Revealing our Cultural Heritage
Our archaeology team has worked on complex archaeological issues across a number of remote locations and with the Scottish Government championing the protection, curation and engagement of its cultural heritage, it is an exciting time in this sector.
The tasks we undertake incorporate the full project cycle, from pre-planning through to excavation of archaeological sites. Desk-based analysis considers wide-ranging archaeological, historical, geotechnical and engineering sources to work out whether a site is likely to produce important and unexpected discoveries and, if so, what the impact will be on the project. This can lead to fieldwork including geophysical surveys and evaluation trenches to full-scale strip excavations. As our team is skilled in all these activities, our presence and involvement can reduce risk by controlling the scope of work of fieldwork subcontractors.
Connecting people to projects through the past
Road projects can be particularly interesting because they are often built across marginal areas of land that have remained undeveloped in more recent times. As a consequence, this lack of development preserves evidence from the past. Recovering important information during construction, about how our ancestors lived and survived, can be a major boost for these schemes. This allows a perfect platform for engagement of the public and provides an opportunity for some of our clients to demonstrate their commitment to Cultural Heritage.

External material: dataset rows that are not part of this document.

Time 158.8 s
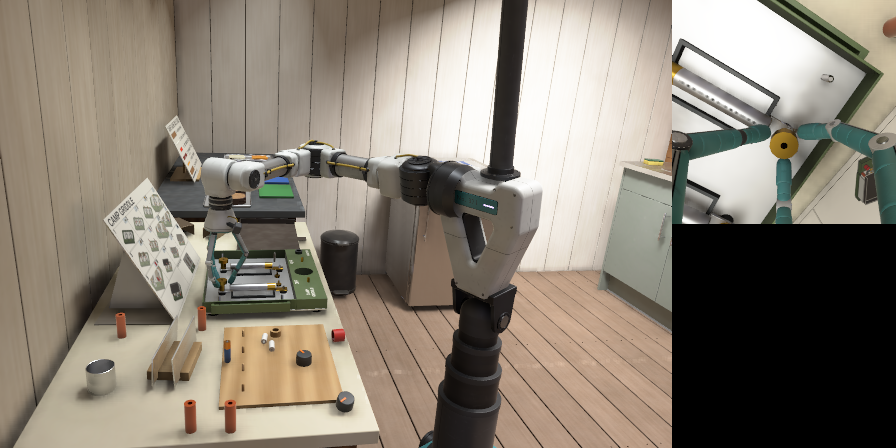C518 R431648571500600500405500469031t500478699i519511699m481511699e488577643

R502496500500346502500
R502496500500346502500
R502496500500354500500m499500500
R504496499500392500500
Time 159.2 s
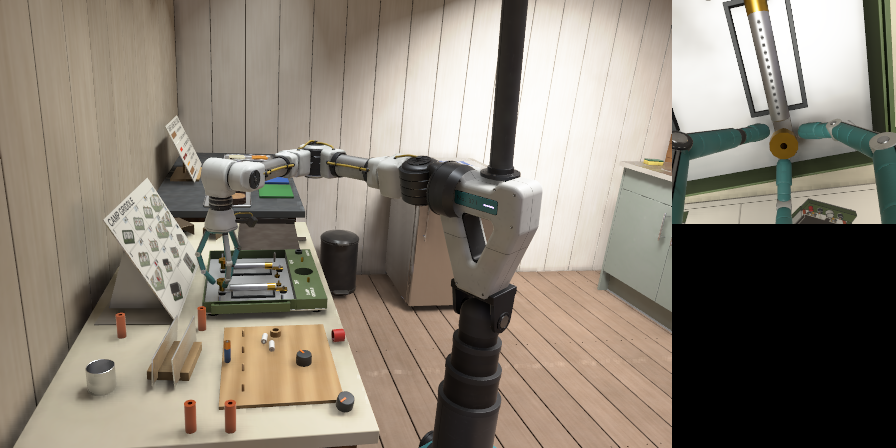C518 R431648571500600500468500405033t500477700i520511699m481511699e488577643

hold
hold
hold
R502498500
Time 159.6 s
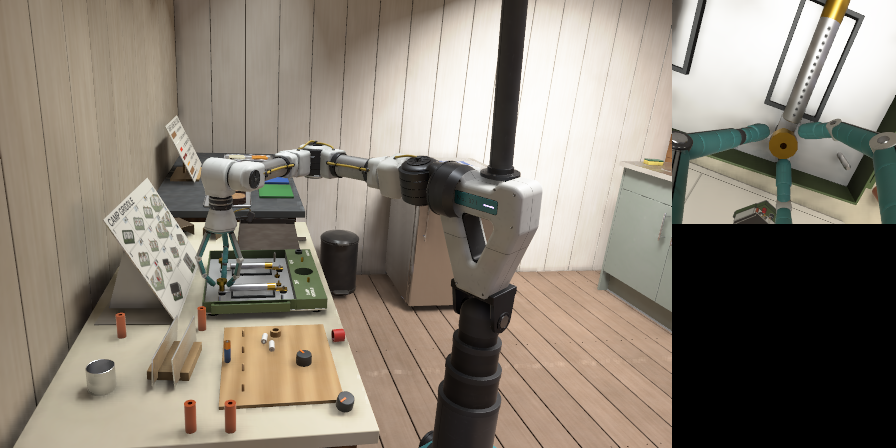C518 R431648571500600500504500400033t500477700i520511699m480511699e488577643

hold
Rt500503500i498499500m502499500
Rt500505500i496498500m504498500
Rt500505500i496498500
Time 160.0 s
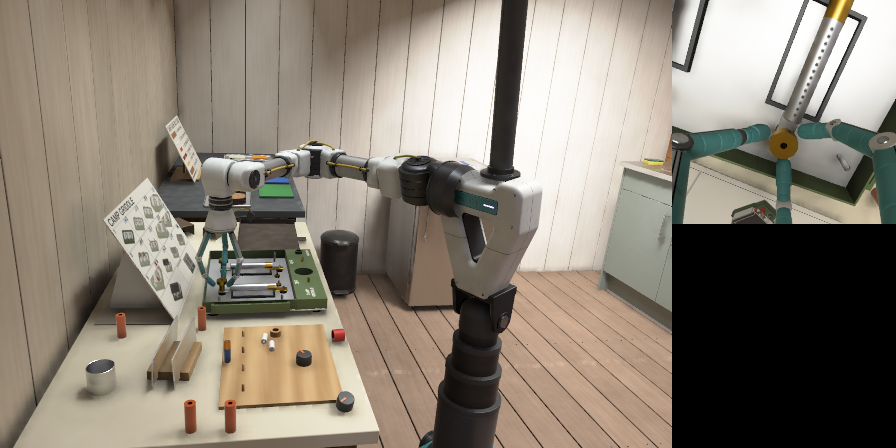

We believe that the key aspect of archaeology on these types of schemes is the ability to engage and stimulate the public’s imagination and thereby create a connection with the project that helps smooth the construction process. We pride ourselves on applying our technical background expertise and integrity to preserve knowledge of archaeological remains for future generations in the best way possible.
Whether it is a flint-knapping site from 10,000 years ago in the Mesolithic, a 6,000-year-old Neolithic long house or a post-Medieval lime kiln, it is a privilege to see these types of site first hand. What our archaeologists do is share and disseminate the knowledge in a digestible manner, creating and engaging a link with the past which can sometimes bring to life the story of a prehistoric beaker or flint knife.
Well planned and performed archaeological engagement during site work can demonstrate that construction is not a destructive process but opens windows into our collective past.